The vast majority of mourners I have dealt with have emphasized the importance of prayer and their spirituality to remain in one piece. We all need that deeper resource to turn to. Learn where you can find your personal sources of spiritual support and renewal. Then make peace of mind your main goal as you start each day.

3. Be open to new ideas in a world that will be completely different without your loved one. Be especially open to the wisdom of those who have been through similar experiences of loss. Coping with a major loss is a learning process. Listen carefully to how others coped with their hours of need. Decide what you can use and let the rest go. Remember, you have to change to find change, so also listen to what your heart is telling you.

4. Take action. Inaction and isolation will ensure that your pain persists. On the other hand, examine your options. You must inject yourself back into the world. Work, volunteer, walk at the mall. Interact with others. Study the mystery and the invisible. The action is free and will bring you the necessary fun.

5. Control your imagination and self-talk as critical tools in dealing with change. What you visualize and say to yourself will lift you up or drag you down. Pick a word (compassion, love, caring, advice, etc.) or a statement (I’m determined to adjust) that will constantly go over your thoughts a hundred times a day. It has been proven time and time again, if you change the content of your thoughts, it will ease your emotional pain.

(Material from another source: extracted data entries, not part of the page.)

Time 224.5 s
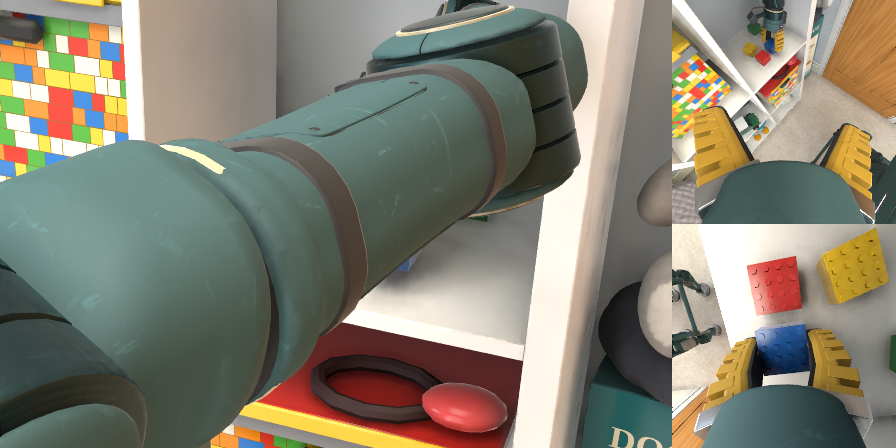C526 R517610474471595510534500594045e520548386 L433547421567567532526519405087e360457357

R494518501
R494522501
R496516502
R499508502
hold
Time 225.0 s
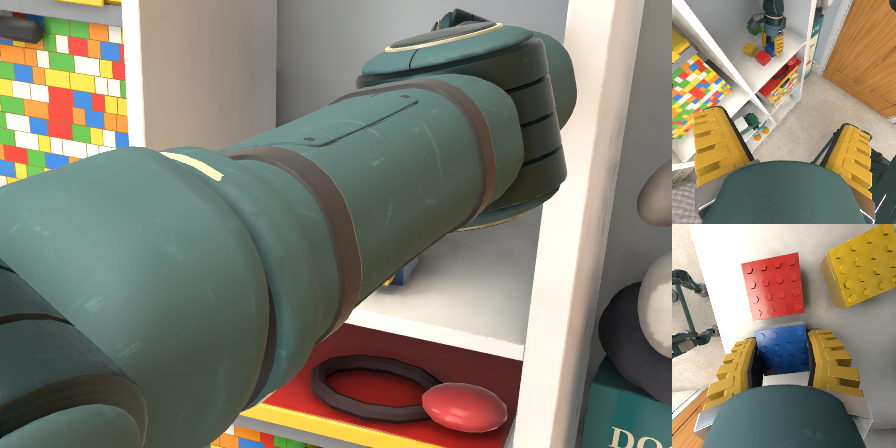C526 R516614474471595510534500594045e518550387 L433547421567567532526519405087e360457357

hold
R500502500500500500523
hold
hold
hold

6. Find a mentor or complaining partner. Find someone with whom you can really open up about how you are feeling on a given day. The person should be a good listener and give you feedback when they have questions. You need to acknowledge the feelings, not bury or ignore them. Let them out to free you of your emotional burden. Emotions can easily affect your judgments. If you have no one to turn to, join a grief support group.

7. Meditate for 20 minutes a day. We all need alone time every day. A proven way to manage emotions is to meditate. Make it part of your daily personal care program. Through trial and error, find a technique that you like. For years, I used the following: take deep breaths into my abdomen to relax. Then breathe in and out silently repeating the Aramaic word, Maranatha (Mar-a when inhaling, na-tha when exhaling). Go slowly. If your mind wanders, gently return to your word.

8. Continue to communicate with your loved one. As the day progresses, talk to your deceased loved one and tell them exactly how you feel and what you need. This is one of the most effective ways to love in separation. Ask questions and see what answers come to mind. Pray to your loved one as many others do. Say what you feel. Imagine how you would respond.

9. Reassess your priorities and determine your mission, if you don’t have one. Everybody needs one. It is never too late to find a dream. You always have the opportunity to make a difference and serve others. Your inner life will be strengthened as you focus on your purpose and the direction in life you want to go. The greater loss redefines us. And never forget, we are what we constantly do.

In summary, as you review the above ways to strengthen your inner life, take note of their emphasis on connections: with people, God, yourself, the deceased, a purpose. You will never outgrow your need for connections and the healing love they generate because healing is always ongoing. We go from one loss to another. Get started making connections today. Choose one of the items above right now. Think about the specific behaviors you need to employ and commit to strengthening your inner life.